A great tip / trick to diagnose exactly what the release notes and commit annotation processes would do is to pick a commit from the IC repo, figure out which its parent commit is, then run:

PREV_RC=prev
PREV_COMMIT=1354f31c9cd4fb6b4a65ab64eb9ac4a0a4d16839 # parent commit
CURR_RC=curr
CURR_COMMIT=f8131bfbc2d339716a9cff06e04de49a68e5a80b # commit
bazel run //release-controller:release-notes -- \
   $PREV_RC $PREV_COMMIT $CURR_RC $CURR_COMMIT \
   --commit-annotator-url recreate \
  --os-kind=GuestOS \
  --verbose
bazel run //release-controller:release-notes -- \
   $PREV_RC $PREV_COMMIT $CURR_RC $CURR_COMMIT \
   --commit-annotator-url recreate \
  --os-kind=HostOS \
  --verbose

That run tells you what the annotation process would do for that single commit in question.

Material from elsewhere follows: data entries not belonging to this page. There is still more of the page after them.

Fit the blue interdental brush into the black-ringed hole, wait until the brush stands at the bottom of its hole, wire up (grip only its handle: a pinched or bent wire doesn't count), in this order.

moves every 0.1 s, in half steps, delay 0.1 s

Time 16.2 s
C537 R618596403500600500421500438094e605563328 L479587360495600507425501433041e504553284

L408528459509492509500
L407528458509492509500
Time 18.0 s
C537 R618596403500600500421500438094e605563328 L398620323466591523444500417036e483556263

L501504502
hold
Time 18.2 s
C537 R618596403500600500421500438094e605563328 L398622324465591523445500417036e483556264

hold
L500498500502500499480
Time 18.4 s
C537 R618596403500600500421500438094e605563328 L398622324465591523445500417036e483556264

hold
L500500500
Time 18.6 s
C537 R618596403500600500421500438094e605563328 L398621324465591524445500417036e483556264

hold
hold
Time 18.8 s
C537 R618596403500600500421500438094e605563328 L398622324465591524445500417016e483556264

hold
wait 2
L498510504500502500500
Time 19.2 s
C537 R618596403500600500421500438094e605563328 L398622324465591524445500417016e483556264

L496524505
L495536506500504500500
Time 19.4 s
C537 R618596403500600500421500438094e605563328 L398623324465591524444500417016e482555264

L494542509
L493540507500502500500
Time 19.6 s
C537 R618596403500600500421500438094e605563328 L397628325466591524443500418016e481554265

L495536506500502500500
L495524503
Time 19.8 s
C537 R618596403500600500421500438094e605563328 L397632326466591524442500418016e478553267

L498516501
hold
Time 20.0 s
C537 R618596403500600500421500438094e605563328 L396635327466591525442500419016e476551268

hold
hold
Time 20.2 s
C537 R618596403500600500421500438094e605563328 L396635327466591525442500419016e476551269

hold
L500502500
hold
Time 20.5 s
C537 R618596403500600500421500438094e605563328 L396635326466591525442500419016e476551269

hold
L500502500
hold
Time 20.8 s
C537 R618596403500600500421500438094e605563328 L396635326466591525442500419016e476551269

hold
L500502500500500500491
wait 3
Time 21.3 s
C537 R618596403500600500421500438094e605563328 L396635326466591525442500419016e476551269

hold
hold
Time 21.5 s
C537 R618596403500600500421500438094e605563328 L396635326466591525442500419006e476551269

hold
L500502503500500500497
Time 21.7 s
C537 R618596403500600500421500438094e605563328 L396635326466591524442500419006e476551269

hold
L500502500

Please consult --help for additional options.

Tests¶

Unit tests¶

bazel test //release-controller/...

The above runs all tests and typechecks tested files.

With a .venv setup by rye, you can also run (with varying levels of success):

export PYTHONPATH=$PWD/release-controller/
.venv/bin/python3 release-controller/tests/runner.py

If you want to run a specific test file, specify its path as an argument to the above command line.

Typing correctness¶

Building it all tests MyPy types:

bazel build //release-controller/...

Maintenance¶

The container image currently used by release controller components is an Ubuntu 24.04 image built by Bazel. Refer to BUILD.bazel and ../images/BUILD.bazel for instructions on how to maintain and update the images.